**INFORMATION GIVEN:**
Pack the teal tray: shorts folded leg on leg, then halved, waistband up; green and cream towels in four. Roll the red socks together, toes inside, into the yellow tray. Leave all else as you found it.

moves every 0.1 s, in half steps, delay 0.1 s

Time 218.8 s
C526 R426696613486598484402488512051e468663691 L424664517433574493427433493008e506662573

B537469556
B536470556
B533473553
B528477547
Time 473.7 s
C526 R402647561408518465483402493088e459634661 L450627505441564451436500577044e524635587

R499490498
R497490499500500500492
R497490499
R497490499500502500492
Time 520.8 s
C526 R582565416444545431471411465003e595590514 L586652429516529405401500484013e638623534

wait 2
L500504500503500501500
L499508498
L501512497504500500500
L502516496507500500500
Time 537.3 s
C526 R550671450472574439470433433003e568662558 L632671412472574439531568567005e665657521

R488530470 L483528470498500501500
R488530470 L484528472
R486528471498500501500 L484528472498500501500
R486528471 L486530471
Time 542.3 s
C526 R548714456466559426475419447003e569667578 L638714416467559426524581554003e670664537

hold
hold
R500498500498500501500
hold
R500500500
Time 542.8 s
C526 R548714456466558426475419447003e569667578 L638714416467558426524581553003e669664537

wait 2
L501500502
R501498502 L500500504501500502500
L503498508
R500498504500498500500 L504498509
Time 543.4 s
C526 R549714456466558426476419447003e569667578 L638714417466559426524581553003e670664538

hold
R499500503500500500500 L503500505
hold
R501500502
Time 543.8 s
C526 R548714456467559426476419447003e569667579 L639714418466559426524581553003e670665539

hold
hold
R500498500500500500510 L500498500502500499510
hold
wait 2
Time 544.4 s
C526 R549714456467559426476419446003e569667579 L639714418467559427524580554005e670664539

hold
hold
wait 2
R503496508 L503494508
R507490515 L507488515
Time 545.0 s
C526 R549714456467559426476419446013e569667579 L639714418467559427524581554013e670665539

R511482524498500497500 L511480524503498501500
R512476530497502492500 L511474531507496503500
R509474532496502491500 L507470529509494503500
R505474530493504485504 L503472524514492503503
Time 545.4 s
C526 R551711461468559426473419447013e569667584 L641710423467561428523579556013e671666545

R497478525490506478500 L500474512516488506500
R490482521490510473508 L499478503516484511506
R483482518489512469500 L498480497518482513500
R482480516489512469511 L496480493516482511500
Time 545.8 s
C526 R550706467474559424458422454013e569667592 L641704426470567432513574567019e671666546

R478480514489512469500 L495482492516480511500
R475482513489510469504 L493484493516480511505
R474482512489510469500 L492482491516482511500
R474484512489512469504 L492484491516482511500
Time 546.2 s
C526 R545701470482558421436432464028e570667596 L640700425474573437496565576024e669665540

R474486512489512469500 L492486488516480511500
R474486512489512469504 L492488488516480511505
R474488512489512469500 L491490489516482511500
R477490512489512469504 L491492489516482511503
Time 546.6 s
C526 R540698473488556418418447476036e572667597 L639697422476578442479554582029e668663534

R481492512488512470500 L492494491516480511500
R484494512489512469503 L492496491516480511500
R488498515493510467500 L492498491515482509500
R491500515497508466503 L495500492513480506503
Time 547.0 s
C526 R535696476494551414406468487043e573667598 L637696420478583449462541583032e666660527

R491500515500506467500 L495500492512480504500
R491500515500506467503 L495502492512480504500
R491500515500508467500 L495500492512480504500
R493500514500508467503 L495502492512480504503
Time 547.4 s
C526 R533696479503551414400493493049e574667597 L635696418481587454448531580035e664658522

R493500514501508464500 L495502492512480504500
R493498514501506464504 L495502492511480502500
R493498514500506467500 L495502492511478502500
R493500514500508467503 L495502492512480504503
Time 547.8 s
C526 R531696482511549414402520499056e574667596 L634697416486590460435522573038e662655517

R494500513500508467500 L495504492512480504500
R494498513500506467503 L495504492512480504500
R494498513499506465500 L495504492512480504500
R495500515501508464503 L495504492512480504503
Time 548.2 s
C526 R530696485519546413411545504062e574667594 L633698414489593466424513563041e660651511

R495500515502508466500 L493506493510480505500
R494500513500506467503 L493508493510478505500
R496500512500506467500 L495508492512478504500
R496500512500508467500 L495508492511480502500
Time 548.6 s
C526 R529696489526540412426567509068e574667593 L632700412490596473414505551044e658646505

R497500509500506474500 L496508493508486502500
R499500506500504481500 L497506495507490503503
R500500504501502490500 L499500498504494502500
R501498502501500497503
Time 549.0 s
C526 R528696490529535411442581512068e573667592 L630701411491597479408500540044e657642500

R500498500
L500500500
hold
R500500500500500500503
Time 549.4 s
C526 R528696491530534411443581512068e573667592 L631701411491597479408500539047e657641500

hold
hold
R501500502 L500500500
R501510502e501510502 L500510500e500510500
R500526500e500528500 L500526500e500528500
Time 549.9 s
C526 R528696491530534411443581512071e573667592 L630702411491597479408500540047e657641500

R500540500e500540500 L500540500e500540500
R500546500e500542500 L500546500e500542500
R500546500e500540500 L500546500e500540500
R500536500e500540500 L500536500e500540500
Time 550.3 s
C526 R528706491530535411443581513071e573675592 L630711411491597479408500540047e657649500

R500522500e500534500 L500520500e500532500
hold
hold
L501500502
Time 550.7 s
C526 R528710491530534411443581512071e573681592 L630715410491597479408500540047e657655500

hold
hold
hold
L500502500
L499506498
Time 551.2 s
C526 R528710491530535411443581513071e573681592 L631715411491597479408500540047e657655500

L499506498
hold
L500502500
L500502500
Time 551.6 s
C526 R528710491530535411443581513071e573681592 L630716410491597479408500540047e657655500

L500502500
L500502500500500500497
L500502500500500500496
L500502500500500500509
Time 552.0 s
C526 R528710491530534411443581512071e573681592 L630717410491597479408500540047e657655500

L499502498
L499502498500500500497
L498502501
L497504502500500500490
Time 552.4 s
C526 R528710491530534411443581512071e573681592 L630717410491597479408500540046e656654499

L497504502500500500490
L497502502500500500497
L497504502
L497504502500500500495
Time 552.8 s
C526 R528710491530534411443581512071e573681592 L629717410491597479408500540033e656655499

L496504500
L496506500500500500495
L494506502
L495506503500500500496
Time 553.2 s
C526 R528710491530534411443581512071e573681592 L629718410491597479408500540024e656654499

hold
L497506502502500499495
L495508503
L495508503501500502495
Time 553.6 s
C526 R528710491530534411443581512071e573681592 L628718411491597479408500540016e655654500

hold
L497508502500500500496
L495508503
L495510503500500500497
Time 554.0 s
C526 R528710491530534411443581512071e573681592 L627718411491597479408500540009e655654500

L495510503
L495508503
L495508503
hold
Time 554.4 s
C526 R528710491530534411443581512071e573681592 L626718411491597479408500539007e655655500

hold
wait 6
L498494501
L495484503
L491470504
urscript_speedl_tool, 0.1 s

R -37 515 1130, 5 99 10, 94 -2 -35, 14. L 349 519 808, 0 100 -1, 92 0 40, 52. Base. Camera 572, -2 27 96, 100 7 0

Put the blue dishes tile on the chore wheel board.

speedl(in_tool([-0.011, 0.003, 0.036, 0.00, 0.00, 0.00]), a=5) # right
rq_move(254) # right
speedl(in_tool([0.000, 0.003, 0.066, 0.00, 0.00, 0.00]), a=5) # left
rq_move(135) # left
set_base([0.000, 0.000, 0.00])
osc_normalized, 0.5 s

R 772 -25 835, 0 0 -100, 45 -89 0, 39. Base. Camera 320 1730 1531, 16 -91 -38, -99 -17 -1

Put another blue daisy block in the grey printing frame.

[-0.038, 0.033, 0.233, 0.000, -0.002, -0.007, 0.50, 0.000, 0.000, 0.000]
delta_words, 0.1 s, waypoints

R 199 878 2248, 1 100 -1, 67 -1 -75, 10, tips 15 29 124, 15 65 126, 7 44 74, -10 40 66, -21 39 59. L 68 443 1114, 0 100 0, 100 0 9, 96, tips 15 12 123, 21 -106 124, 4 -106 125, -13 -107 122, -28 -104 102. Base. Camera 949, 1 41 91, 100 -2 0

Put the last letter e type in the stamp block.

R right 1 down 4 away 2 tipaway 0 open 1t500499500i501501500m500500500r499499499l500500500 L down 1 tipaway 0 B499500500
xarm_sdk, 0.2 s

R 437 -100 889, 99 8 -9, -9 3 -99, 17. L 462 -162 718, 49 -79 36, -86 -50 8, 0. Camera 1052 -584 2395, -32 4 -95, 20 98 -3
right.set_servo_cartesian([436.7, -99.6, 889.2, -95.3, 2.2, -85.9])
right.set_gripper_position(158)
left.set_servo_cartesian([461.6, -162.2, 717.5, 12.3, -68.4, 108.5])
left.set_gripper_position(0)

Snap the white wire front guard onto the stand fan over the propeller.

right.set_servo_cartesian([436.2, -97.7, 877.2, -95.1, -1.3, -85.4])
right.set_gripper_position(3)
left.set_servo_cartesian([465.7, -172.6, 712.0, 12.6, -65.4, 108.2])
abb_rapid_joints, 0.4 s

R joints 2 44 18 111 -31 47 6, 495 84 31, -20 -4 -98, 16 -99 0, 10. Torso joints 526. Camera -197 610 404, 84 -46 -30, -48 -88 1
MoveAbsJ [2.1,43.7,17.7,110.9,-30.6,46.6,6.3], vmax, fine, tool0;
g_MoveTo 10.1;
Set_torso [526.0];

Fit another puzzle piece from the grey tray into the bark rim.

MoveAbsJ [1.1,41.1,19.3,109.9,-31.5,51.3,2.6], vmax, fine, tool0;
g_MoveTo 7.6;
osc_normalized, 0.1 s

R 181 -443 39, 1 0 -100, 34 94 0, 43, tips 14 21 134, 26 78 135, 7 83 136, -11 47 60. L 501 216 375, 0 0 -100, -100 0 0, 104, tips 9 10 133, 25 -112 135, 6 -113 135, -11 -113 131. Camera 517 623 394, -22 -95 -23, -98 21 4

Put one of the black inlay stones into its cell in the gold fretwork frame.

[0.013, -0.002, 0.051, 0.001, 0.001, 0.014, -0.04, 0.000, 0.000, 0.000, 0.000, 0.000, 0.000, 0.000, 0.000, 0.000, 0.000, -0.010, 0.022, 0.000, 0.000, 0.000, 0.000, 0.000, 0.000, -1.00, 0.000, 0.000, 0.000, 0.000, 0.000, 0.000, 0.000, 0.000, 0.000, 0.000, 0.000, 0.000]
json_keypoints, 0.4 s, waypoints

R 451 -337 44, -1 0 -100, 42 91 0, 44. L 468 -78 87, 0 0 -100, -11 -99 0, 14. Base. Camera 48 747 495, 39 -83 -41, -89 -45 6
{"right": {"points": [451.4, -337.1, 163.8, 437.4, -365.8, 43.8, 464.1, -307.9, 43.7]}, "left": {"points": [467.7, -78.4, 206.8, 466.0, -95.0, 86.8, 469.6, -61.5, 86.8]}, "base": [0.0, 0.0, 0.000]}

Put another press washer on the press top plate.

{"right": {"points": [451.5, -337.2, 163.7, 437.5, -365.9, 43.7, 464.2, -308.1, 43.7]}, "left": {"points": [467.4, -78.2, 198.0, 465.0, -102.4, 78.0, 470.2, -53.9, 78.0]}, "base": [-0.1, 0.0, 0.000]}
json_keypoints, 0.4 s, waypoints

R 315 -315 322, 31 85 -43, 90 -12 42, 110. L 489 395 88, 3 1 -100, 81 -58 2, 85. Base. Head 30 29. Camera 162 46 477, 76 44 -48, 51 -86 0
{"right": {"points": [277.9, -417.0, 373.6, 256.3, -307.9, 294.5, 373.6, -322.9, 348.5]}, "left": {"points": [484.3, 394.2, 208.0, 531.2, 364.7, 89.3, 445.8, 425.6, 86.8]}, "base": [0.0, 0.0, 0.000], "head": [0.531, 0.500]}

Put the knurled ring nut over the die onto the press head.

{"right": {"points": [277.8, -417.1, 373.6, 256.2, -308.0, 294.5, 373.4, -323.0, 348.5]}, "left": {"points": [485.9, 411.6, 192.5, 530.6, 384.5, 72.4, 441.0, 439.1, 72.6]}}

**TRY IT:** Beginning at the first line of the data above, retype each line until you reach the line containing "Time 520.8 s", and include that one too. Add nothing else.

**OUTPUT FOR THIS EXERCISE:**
Pack the teal tray: shorts folded leg on leg, then halved, waistband up; green and cream towels in four. Roll the red socks together, toes inside, into the yellow tray. Leave all else as you found it.

moves every 0.1 s, in half steps, delay 0.1 s

Time 218.8 s
C526 R426696613486598484402488512051e468663691 L424664517433574493427433493008e506662573

B537469556
B536470556
B533473553
B528477547
Time 473.7 s
C526 R402647561408518465483402493088e459634661 L450627505441564451436500577044e524635587

R499490498
R497490499500500500492
R497490499
R497490499500502500492
Time 520.8 s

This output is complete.